Right now, I am alone in a hotel room somewhere. Mr. Mister is out and about with his friends from high school so I’m going to take advantage of my official “me time” for this year. I gotta say, this month has been a real test of my sanity. I have things I need to get off my chest that I only feel comfortable sharing with the internets.
Previously, I mentioned that my husband never jokes about ending our marriage as I do. Even before getting married, never did he utter anything about ending our relationship. You can only imagine my disbelief when earlier this month, he opened up a conversation about us getting an annulment.
Monday night, I was working when he casually called my attention and said, “…I think we should go our separate ways.”. I had to ask again since I was busy with work and not really paying attention. He repeated himself and added that he felt like our marriage isn’t working out and we should probably consider having our marriage annulled. The guy also admitted to being attracted to another woman.
I had to end my shift early because of this. We’ve known each other for over 10 years (married for 7) and infidelity wasn’t a cause of any of our fights. I never thought this would happen to me, us. I didn’t know how to act. There were no tears from either of us at first, plus it took a while for me to process my emotions. I started with three questions:
- Why? (This is where he admitted his attraction with a much younger woman among other things.)
- Is she pregnant? (No.)
- Did something happen between you two? (No.)
I would have walked away if he got the girl pregnant, but they were not even in a relationship yet, let alone had sex. Although he confessed his feelings for her, including his plans for an annulment, a few days prior to us having “the talk”. He felt more comfortable opening up to a woman he’s only known for two months instead of me. If I’m being honest, that part was the most hurtful in this ordeal. A close second was when I asked him if he loves her, and he said, “I think so.”.
Also, for the longest time, we agreed about not having kids due to several reasons (that I’d probably talk about in another post). And then out of the blue, this woman got him thinking about making babies. What. The. Fuck. At that moment, I thought if this is really the end then what’s stopping me from being angry with him and the situation we’re in. God help me, I don’t want to attack men, but after listening to everything he had to say, he was thinking with his penis.
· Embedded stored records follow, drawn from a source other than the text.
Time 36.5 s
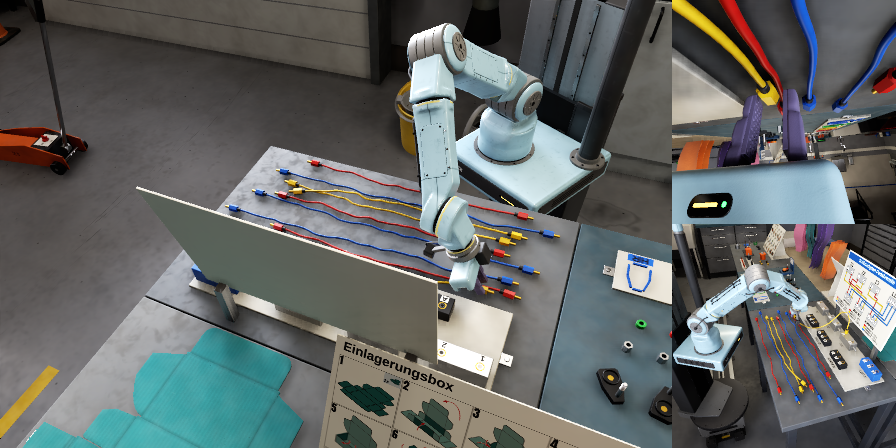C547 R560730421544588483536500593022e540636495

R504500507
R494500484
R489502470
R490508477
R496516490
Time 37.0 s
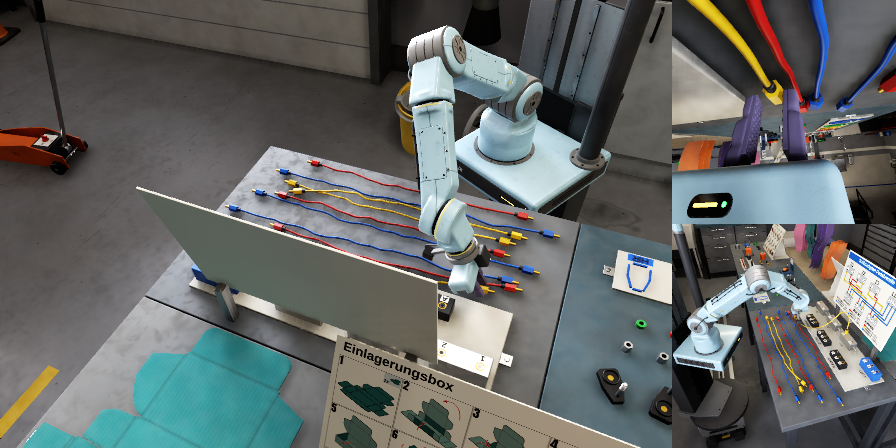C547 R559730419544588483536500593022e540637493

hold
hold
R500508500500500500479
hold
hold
Simply put, he wants some fuck but I don’t seem to give a fuck. Good Lord, I don’t even go to church but are all heterosexual males born this way? Out of curiosity, I asked him what he liked about her and he said: her voice, clear skin, butt, and according to him, she excels at work. Although, he admitted I was prettier when I was her age. Yep, the other girl is much younger than me. Disgusting.
WTF just happened
The entire situation was so freaking ridiculous, I cannot believe it actually happened. Spoiler alert: we’re still together. He started with big dick energy and cried in the end. I have no idea what specifically made him cry. All I did that night was talk. I didn’t hold anything back with my thoughts from the day we met up to that moment. I guess it’s my brutal honesty that destroyed his penis mindset. The thought of starting over scares me but it’s not like I’m going to die if my marriage ends. We’re okay now though I made it clear that should this happen again, it’s definitely over between us.
He has no history of cheating (that I know of) which is why giving him another chance makes sense to me. I’ve read the actual emails he sent to the other woman and they were mildly insulting and confusing as shit. To summarize, my husband’s first email was to confess his intentions and ask if she feels anything for him. His second email was to let her know that we still love each other and decided to stay together. She did not respond to either of those, which could mean all sorts of things. I wish she replies whenever she gets her feelings sorted.
I still don’t fully trust my husband. Honestly, I don’t think I can anymore. I cannot get over his reasoning that he did what he did just because he felt unloved and I need to change for the better. I wasn’t ecstatic all the time about our marriage but I didn’t turn to other men FFS. He’s selfish and greedy and he knows it. At the back of my mind, I’m paranoid as to when the next fuck up is going to happen.
Anyway, he wants to stay married acting like nothing happened, fine I guess. But I’m scarred for life. Sometimes, I can’t help but miss being single and free. You know what, we’ll see how it goes.
To all cheaters or soon-to-be cheaters, fuck y’all.